People that know me are aghast when I tell them that I am still on a dial-up internet connection at home.

"But...but...you have a job working on the internet! How can you do that?"

Very simple. By not having a fast connection at home, I am not in the least bit tempted to do more work when I get home. I make it as painful as possible for myself so that I NEVER bring work home.

Not so crazy anymore is it?

Sep 4, 2007

I'm Dooce-Proof

Posted by Kim |

I was recently trying to find some obscure information on Google and was getting frustrated at the kinds of results that Google thought was what I REALLY meant. I don't need Google to interpret what it thinks I mean. I have a message for you cubicle dwellers in Googleland. Stick to the algorithms nerd-boy and give me search results that actually contain the EXACT term I'm looking for. You're all pretty smart, so figure this out soon pretty please with sugar on top, OK?

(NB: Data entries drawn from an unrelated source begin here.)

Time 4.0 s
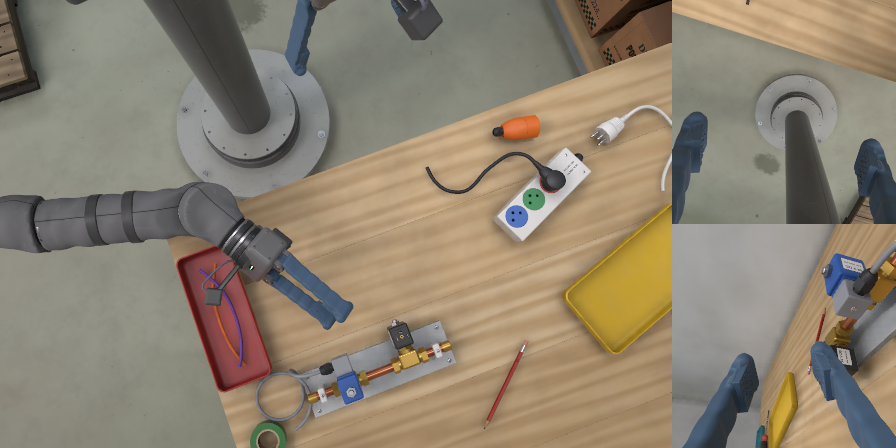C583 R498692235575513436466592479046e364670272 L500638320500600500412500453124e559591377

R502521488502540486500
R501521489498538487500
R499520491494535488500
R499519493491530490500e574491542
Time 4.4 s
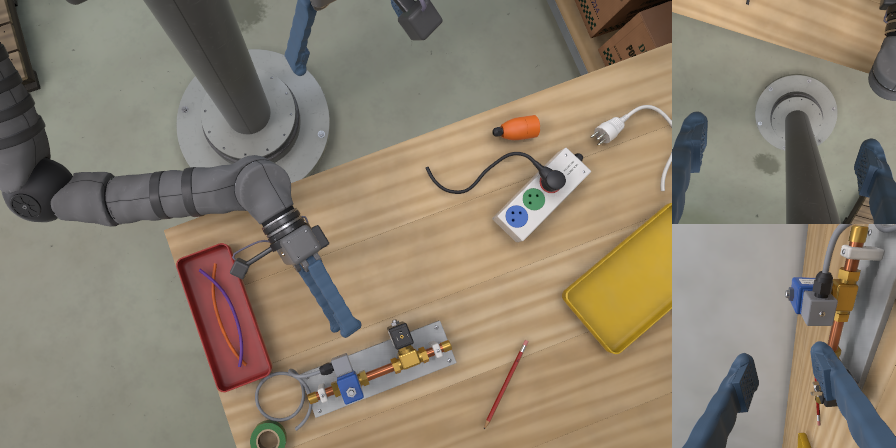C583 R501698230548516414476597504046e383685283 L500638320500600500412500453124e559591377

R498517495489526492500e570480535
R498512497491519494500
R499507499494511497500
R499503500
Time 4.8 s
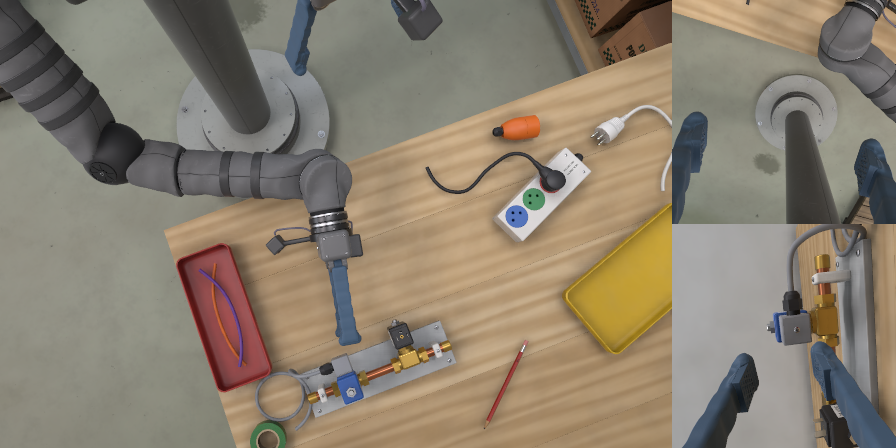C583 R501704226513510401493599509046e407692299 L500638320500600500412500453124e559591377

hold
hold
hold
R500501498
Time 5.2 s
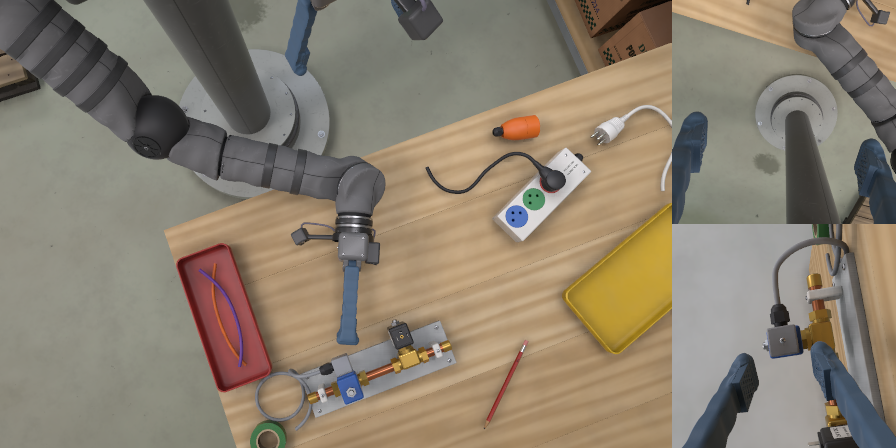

While I was wading through all the worthless results in search of that needle in a haystack of irrelevancy, I decided to google my Dad's name to see if there were any news articles about him and his Mayorship. Wow, did I get more than I bargained for! Turns out that the City Council in Hyrum was approached recently about the idea of holding pig wrestling contests at the old rodeo grounds. Seems a lady there in town thought this might be a good way to bring some notoriety to the town (along with some out-of-towners to spend some cash at the local market and gas station). Turns out this caused a big stink among some animal rights activists who showed up to the City Council meeting and protested vehemently. They said that the pigs didn't like this kind of thing. Dad merely asked the common sense question "How do you know they don't like it?" He's right. Maybe they get a rush from wrestling with a human and making them look ridiculous. Who knows?

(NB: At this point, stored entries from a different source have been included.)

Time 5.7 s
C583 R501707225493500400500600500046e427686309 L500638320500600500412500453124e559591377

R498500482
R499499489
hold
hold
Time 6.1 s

I also googled my own name too. Do you have any idea how many people there are online with the same name as me? It makes me wish that I was the artist and children's book author that comes up frequently in a search for me. Or makes me wonder about the woman who is a fanatical stamper who competes in online stamping challenges and blogs WAAAYYY too much about it, IMHO. (Most people need a hobby, I think she needs a life.) And that doesn't even count the number of times my name comes up last name-first for any number of Korean Americans. I never did find myself in that Google search. I don't know whether to be pleased or insulted.

After all, how can I possibly get "dooced"* if no one can even find me?

* Dooce = to get fired from ones job because of what you've written on your personal blog.